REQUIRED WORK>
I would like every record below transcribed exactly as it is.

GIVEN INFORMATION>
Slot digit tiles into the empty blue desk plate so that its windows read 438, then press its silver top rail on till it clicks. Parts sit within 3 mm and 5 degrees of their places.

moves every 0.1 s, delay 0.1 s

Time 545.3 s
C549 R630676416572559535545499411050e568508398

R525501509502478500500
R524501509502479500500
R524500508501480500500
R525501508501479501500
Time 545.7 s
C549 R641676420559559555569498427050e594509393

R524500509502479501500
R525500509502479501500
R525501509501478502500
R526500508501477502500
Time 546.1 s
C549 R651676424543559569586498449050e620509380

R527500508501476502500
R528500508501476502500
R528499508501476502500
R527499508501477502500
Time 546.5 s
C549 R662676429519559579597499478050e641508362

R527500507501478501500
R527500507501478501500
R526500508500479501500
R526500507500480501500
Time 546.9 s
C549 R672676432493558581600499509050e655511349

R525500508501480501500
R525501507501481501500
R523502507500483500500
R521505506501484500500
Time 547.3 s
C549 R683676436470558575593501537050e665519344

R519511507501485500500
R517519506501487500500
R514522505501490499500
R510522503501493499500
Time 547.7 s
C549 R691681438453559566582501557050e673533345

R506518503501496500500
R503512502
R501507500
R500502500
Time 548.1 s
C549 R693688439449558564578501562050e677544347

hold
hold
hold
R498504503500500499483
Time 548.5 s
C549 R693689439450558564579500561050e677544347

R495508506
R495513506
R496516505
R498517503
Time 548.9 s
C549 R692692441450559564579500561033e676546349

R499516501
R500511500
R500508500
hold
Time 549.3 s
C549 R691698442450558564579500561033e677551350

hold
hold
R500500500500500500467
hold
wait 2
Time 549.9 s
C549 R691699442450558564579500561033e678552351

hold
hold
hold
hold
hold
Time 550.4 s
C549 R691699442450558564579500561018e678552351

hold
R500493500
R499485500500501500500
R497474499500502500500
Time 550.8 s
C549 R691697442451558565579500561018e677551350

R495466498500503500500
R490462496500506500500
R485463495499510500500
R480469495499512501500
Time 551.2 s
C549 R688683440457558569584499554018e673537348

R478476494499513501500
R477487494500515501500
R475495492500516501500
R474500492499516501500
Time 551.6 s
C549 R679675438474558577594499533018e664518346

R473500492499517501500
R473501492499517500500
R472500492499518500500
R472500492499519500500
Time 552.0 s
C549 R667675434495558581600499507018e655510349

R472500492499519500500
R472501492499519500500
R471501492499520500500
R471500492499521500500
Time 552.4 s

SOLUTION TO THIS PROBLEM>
Slot digit tiles into the empty blue desk plate so that its windows read 438, then press its silver top rail on till it clicks. Parts sit within 3 mm and 5 degrees of their places.

moves every 0.1 s, delay 0.1 s

Time 545.3 s
C549 R630676416572559535545499411050e568508398

R525501509502478500500
R524501509502479500500
R524500508501480500500
R525501508501479501500
Time 545.7 s
C549 R641676420559559555569498427050e594509393

R524500509502479501500
R525500509502479501500
R525501509501478502500
R526500508501477502500
Time 546.1 s
C549 R651676424543559569586498449050e620509380

R527500508501476502500
R528500508501476502500
R528499508501476502500
R527499508501477502500
Time 546.5 s
C549 R662676429519559579597499478050e641508362

R527500507501478501500
R527500507501478501500
R526500508500479501500
R526500507500480501500
Time 546.9 s
C549 R672676432493558581600499509050e655511349

R525500508501480501500
R525501507501481501500
R523502507500483500500
R521505506501484500500
Time 547.3 s
C549 R683676436470558575593501537050e665519344

R519511507501485500500
R517519506501487500500
R514522505501490499500
R510522503501493499500
Time 547.7 s
C549 R691681438453559566582501557050e673533345

R506518503501496500500
R503512502
R501507500
R500502500
Time 548.1 s
C549 R693688439449558564578501562050e677544347

hold
hold
hold
R498504503500500499483
Time 548.5 s
C549 R693689439450558564579500561050e677544347

R495508506
R495513506
R496516505
R498517503
Time 548.9 s
C549 R692692441450559564579500561033e676546349

R499516501
R500511500
R500508500
hold
Time 549.3 s
C549 R691698442450558564579500561033e677551350

hold
hold
R500500500500500500467
hold
wait 2
Time 549.9 s
C549 R691699442450558564579500561033e678552351

hold
hold
hold
hold
hold
Time 550.4 s
C549 R691699442450558564579500561018e678552351

hold
R500493500
R499485500500501500500
R497474499500502500500
Time 550.8 s
C549 R691697442451558565579500561018e677551350

R495466498500503500500
R490462496500506500500
R485463495499510500500
R480469495499512501500
Time 551.2 s
C549 R688683440457558569584499554018e673537348

R478476494499513501500
R477487494500515501500
R475495492500516501500
R474500492499516501500
Time 551.6 s
C549 R679675438474558577594499533018e664518346

R473500492499517501500
R473501492499517500500
R472500492499518500500
R472500492499519500500
Time 552.0 s
C549 R667675434495558581600499507018e655510349

R472500492499519500500
R472501492499519500500
R471501492499520500500
R471500492499521500500
Time 552.4 s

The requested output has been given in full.